Из-за этой путаницы я попытался решить проблему с пакетом simPH
. Вот что я сделал:
# Defining the quadratic predictor
lung$meal.cal_q <- lung$meal.cal^2
# run a cox regression with the predictor, its quadratic version and some covariates.
cox_mod <- coxph(Surv(time, status) ~
ph.karno + pat.karno + meal.cal + meal.cal_q,
data = lung)
# a vector of fitted values to predict for
meal.cal_new <- seq(min(lung$meal.cal, na.rm= TRUE),
max(lung$meal.cal, na.rm= TRUE), by= 1)
# length of the vector to predict for
n <- length(meal.cal_new)
# A vector with the values to compare the prediction with
meal.cal_new_mean <- rep(mean(lung$meal.cal, na.rm= TRUE), n)
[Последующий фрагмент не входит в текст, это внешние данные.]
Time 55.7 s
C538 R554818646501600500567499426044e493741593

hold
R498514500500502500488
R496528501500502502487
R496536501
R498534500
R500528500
# running 100 simulations per predictor value with coxsimPoly
Sim <- coxsimPoly(obj= cox_mod, b = "meal.cal", pow = 2,
qi = "Relative Hazard",
Xj = meal.cal_new,
Xl = meal.cal_new_mean,
ci = .95,
nsim = 100,
extremesDrop = FALSE)
# plot the result
simGG(Sim)
Это дает пустой график с предупреждением
Warning messages:
1: In min(obj$sims[, x]) : no non-missing arguments to min; returning Inf
2: In max(obj$sims[, x]) : no non-missing arguments to max; returning -Inf
И объект Sim $ sims
кажется действительно пустым.
Мои вопросы:
Почему результаты из predict()
и использование формулы отличаются?
Почему пакет simPH
не рассчитывает относительный риск?
Какой метод выбрать? Моя гипотеза - квадратичный эффект в регрессии Кокса, и мне нужен график для этого предиктора с его относительным риском (по сравнению со средним значением предиктора), как в примере.